The Inference Challenge
Serving large language models at scale presents unique challenges. Unlike training, inference is memory-bandwidth bound, and the autoregressive nature of generation means each token depends on all previous tokens.
KV Cache
The key-value cache stores attention keys and values from previous tokens, avoiding recomputation during generation. Without it, each forward pass would recompute attention over the entire context.
class KVCache:
def __init__(self, max_seq_len: int, num_heads: int, head_dim: int):
self.k_cache = torch.zeros(max_seq_len, num_heads, head_dim)

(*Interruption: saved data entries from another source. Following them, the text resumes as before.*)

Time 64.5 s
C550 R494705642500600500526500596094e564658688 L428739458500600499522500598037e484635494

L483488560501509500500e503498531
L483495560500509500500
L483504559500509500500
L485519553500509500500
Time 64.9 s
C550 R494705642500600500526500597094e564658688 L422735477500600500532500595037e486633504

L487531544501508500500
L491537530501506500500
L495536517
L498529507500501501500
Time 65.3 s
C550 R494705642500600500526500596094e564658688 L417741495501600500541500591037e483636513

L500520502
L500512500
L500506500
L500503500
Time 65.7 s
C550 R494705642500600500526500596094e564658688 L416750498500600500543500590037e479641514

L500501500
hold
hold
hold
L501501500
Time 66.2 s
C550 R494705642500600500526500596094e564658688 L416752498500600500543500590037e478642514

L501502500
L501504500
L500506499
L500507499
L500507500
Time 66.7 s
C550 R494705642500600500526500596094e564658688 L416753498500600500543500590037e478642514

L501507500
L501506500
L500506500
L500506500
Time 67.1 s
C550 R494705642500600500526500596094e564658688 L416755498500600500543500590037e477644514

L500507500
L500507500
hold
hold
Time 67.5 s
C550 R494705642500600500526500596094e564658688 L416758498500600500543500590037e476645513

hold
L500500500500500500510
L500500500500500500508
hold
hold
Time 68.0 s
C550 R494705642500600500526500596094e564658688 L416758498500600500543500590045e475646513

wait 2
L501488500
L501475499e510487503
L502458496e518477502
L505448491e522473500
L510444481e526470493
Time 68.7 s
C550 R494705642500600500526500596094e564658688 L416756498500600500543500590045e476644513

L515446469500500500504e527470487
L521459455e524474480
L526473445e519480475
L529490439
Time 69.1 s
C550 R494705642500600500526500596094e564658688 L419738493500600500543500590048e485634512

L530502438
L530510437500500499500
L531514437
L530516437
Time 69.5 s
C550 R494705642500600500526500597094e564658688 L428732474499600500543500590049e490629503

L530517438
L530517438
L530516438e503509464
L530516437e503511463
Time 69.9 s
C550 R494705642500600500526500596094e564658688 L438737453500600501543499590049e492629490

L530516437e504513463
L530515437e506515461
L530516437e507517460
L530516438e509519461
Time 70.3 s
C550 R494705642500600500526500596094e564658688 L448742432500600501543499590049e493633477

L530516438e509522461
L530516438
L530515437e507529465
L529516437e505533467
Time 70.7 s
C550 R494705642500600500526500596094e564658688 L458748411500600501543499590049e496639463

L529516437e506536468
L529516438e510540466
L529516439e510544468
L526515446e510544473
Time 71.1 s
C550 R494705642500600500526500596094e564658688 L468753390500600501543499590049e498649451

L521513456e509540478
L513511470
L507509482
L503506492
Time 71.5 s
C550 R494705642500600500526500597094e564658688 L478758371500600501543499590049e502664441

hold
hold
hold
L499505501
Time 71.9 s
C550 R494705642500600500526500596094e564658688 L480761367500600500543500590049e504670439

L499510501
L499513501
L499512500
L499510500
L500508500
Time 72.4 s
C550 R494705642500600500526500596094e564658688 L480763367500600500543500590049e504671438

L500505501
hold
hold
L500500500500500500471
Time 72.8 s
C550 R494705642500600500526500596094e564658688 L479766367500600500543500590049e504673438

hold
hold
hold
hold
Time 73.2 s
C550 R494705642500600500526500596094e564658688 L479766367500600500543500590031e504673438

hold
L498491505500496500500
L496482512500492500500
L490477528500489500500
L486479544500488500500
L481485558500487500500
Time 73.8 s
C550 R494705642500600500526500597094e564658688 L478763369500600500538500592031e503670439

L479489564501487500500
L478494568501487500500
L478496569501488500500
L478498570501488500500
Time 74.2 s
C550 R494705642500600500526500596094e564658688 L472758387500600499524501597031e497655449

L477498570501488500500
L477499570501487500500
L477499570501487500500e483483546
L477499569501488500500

self.v_cache = torch.zeros(max_seq_len, num_heads, head_dim)
self.current_len = 0
def update(self, k: Tensor, v: Tensor) -> tuple[Tensor, Tensor]:
self.k_cache[self.current_len] = k
self.v_cache[self.current_len] = v
self.current_len += 1
return self.k_cache[:self.current_len], self.v_cache[:self.current_len]Speculative Decoding
Use a small draft model to generate candidate tokens, then verify with the large model in parallel. When drafts are accepted, we get multiple tokens per large model forward pass.
Continuous Batching
Instead of static batching where all sequences must complete before the next batch, continuous batching allows new requests to join mid-generation, dramatically improving GPU utilization.
Quantization
Reducing model weights from FP16 to INT8 or INT4 halves or quarters memory requirements with minimal quality degradation using techniques like GPTQ and AWQ.
Conclusion
LLM inference optimization is a rapidly evolving field. The combination of KV caching, speculative decoding, and continuous batching can achieve 10–100x improvements in throughput over naive implementations.